Uwaga, nadciąga wydarzenie, na które czekają wszyscy ci, którzy już piętnaście razy ukończyli GTA V i nadal myślą, że jeszcze raz to “na spokojnie, dla fabuły”.
Microsoft ogłosił, że 15 kwietnia 2025 roku Grand Theft Auto V w wersji Edycja Rozszerzona zostanie dorzucona do Game Passa. I nie chodzi tu tylko o wersję konsolową – tym razem również gracze na PC będą mogli wejść do Los Santos bez konieczności szukania przecen na Steamie.
To pierwszy raz, kiedy GTA V w tej wersji pojawi się dla wszystkich rodzajów subskrypcji:
- Game Pass (konsola),
- Game Pass na PC,
- Game Pass Ultimate.
Czyli bez kombinowania – masz którąkolwiek z tych wersji? Wjeżdżasz do miasta.
Co zawiera ta cudownie odgrzana wersja?
To nie ten sam staruszek, którego odpalałeś dziesięć lat temu i który wyglądał jak gra z czasów, kiedy YouTube miał jeszcze system oceniania na gwiazdki. Ta edycja to wersja, która zadebiutowała na PC w marcu 2025 roku i zawiera wszystko to, co konsolowi gracze dostali już wcześniej – czyli całą zawartość z PlayStation 5 i Xbox Series X/S.
Będzie:
- Obsługa AMD FSR 1 i 3 – żeby Twoje GPU mogło udawać, że ma więcej mocy, niż faktycznie ma,
- NVIDIA DLSS 3 – czyli AI magicznie dorabia klatki, bo ludzki wzrok i tak się nie zorientuje,
- ray tracing – światła, cienie i odbicia, które wyglądają tak dobrze, że zapomnisz, że nadal grasz w grę z 2013.

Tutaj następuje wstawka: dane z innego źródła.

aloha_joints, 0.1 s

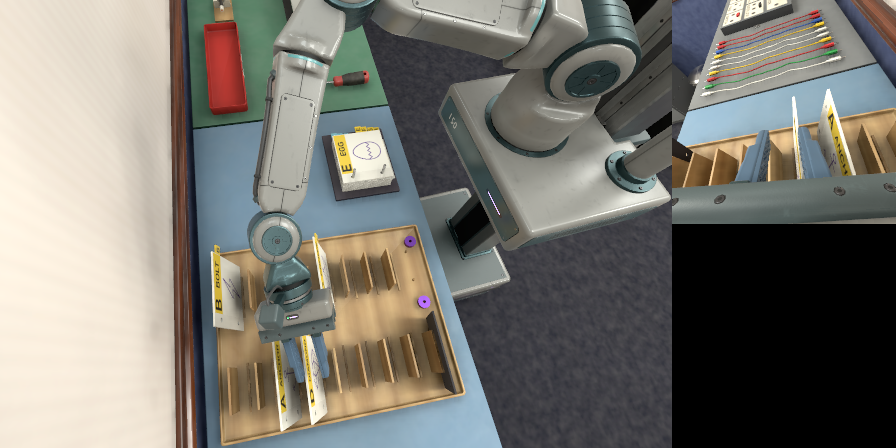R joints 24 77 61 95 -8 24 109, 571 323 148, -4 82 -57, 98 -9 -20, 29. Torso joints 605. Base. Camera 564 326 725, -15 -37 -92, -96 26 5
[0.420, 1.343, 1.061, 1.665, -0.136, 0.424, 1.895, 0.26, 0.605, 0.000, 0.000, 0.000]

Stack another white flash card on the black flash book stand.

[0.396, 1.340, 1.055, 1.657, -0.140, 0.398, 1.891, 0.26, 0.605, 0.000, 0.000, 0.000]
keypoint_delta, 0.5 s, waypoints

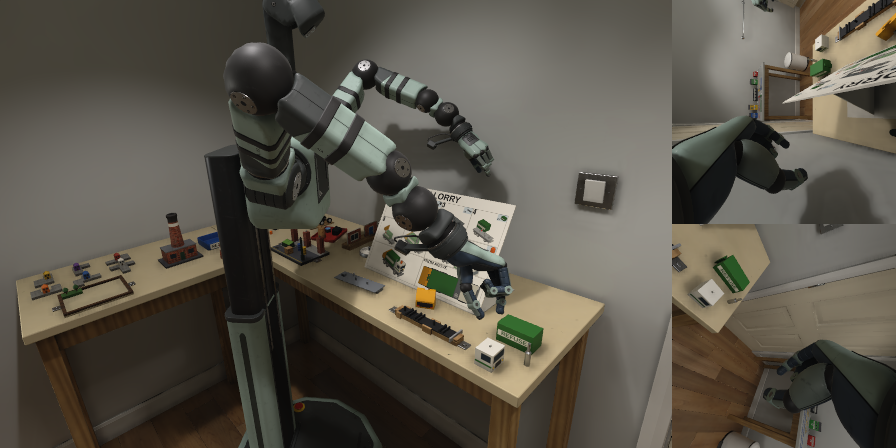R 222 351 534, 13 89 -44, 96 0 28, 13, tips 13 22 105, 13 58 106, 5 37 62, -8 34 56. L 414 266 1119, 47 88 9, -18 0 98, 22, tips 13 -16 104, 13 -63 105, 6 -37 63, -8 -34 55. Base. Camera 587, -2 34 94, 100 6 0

Gra ma działać płynnie nawet na komputerach, które nie są świeżo z fabryki. Czyli nie musisz mieć rakiety, żeby zagrać – wystarczy, że Twój komputer nie płonie przy otwieraniu Chrome’a.
Co z trybem online? GTA Online też będzie – i to nie byle jaki
W ramach Game Pass dostaniesz także dostęp do rozszerzonego GTA Online, takiego samego jak na konsolach nowej generacji. Czyli:
- nowa zawartość,
- nowe misje,
- nowe auta,
- nowy sposób na zmarnowanie kolejnych setek godzin, jeżdżąc w kółko i czekając, aż kumpel dołączy do sesji.

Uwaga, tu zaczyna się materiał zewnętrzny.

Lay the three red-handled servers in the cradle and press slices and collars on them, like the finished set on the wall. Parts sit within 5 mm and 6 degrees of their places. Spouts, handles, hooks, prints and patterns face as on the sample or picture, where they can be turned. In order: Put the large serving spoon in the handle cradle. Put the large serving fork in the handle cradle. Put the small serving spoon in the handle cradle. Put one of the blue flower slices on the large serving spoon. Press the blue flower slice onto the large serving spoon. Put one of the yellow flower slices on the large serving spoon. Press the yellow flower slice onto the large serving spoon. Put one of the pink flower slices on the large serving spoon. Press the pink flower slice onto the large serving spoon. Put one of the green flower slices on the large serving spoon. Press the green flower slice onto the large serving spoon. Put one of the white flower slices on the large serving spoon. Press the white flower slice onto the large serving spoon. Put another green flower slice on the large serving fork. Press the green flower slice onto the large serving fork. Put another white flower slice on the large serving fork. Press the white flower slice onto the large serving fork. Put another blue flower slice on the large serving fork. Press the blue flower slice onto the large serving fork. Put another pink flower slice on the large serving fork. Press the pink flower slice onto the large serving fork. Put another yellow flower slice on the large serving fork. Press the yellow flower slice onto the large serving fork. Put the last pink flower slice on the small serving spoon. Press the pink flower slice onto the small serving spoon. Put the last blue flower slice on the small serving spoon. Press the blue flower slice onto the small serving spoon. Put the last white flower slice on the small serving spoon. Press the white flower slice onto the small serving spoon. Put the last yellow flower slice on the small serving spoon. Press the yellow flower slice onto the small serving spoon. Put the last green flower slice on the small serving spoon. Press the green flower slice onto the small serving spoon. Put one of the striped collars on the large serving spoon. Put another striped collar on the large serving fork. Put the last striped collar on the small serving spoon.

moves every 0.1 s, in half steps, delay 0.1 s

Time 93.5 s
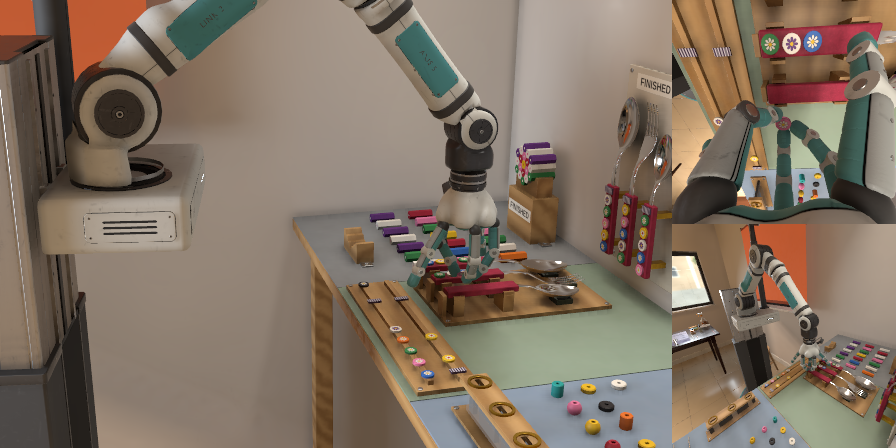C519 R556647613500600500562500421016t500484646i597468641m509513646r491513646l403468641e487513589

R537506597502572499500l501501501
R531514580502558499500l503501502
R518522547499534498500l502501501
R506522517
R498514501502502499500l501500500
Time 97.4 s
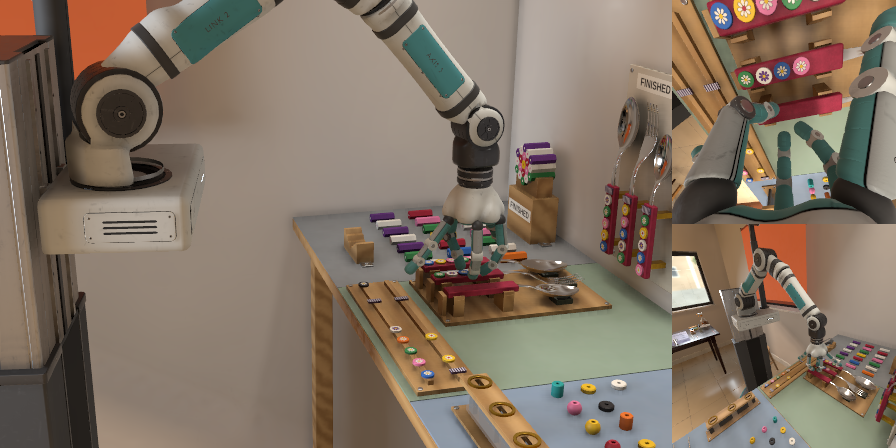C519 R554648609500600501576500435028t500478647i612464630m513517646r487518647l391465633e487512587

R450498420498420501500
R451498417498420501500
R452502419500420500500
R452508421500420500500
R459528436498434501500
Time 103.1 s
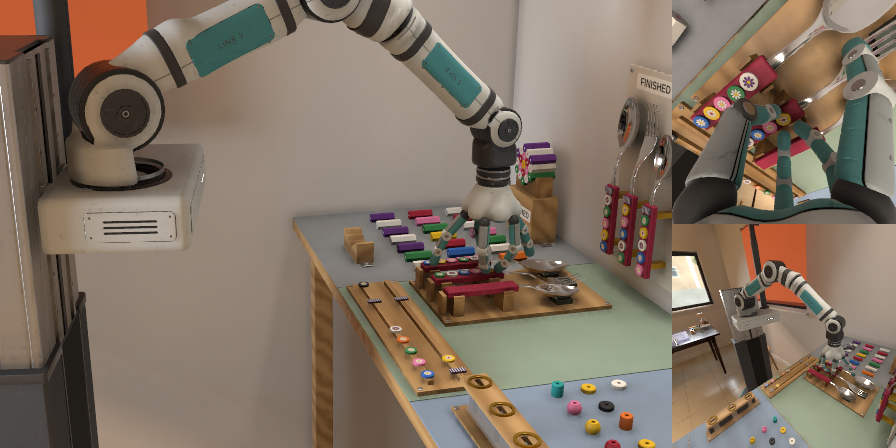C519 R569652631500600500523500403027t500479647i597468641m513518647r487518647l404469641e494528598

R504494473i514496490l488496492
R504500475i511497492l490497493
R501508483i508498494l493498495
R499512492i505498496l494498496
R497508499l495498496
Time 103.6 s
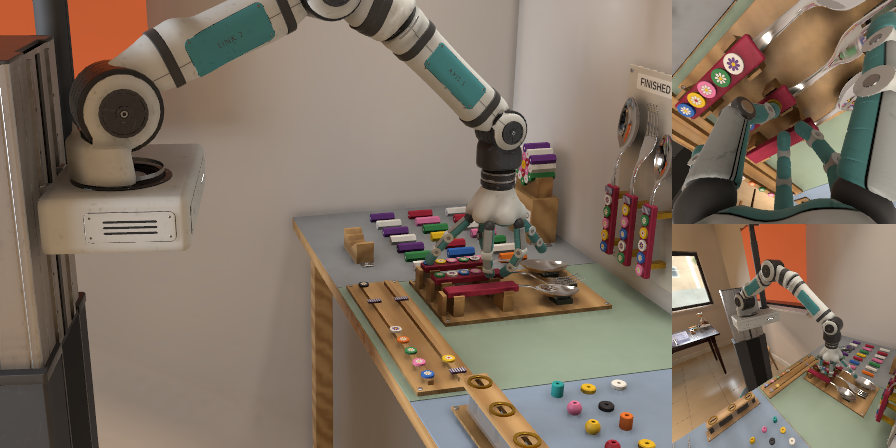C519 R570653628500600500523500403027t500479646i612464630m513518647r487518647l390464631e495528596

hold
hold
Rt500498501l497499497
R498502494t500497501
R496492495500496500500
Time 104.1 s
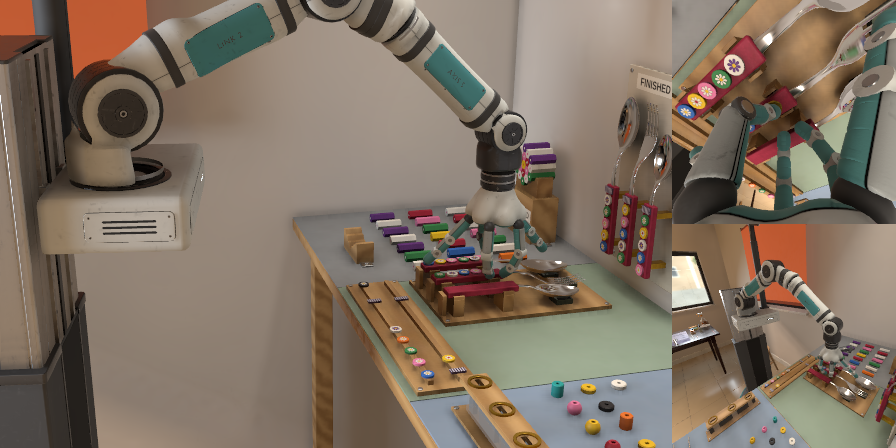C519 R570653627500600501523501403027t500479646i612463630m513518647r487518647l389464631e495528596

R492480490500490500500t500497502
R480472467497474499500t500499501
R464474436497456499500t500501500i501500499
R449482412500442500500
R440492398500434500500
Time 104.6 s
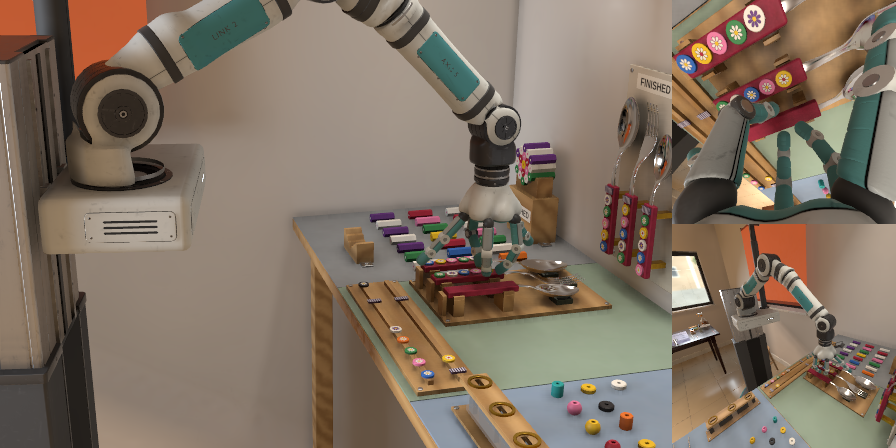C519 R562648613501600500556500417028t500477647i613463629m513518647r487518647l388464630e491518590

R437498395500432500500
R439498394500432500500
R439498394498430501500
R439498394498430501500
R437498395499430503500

To wszystko będzie dostępne bez żadnych dodatkowych opłat. Po prostu: masz suba, masz grę. Możesz wejść, zagrać, wysadzić coś i poczuć się jak 15-latek, który właśnie odkrył, że gry mogą mieć mapy większe niż jego osiedle.
Czy Microsoft planuje coś jeszcze? Niby tak
Zgodnie z oficjalnym blogiem Xbox, GTA V to dopiero początek. W drugiej połowie kwietnia planowane są kolejne aktualizacje biblioteki Game Pass. Co dokładnie się tam pojawi? Nie wiadomo. Może coś równie dużego, może kolejne indyki z pikselami i filozofią. Ale skoro GTA V otwiera kwiecień, to jest szansa, że dalej też będzie nieźle.
Jeśli masz Game Passa, to absolutnie. Jeżeli nie – to może to jest moment, żeby rozważyć, czy 4 dyszki miesięcznie nie są lepsze niż kupowanie GTA V po raz czwarty na innej platformie. Zwłaszcza że teraz dostaniesz najnowszą wersję, z ulepszoną grafiką, dodatkami online i technologiami, których nazwy brzmią jak zaklęcia z podręcznika dla grafików.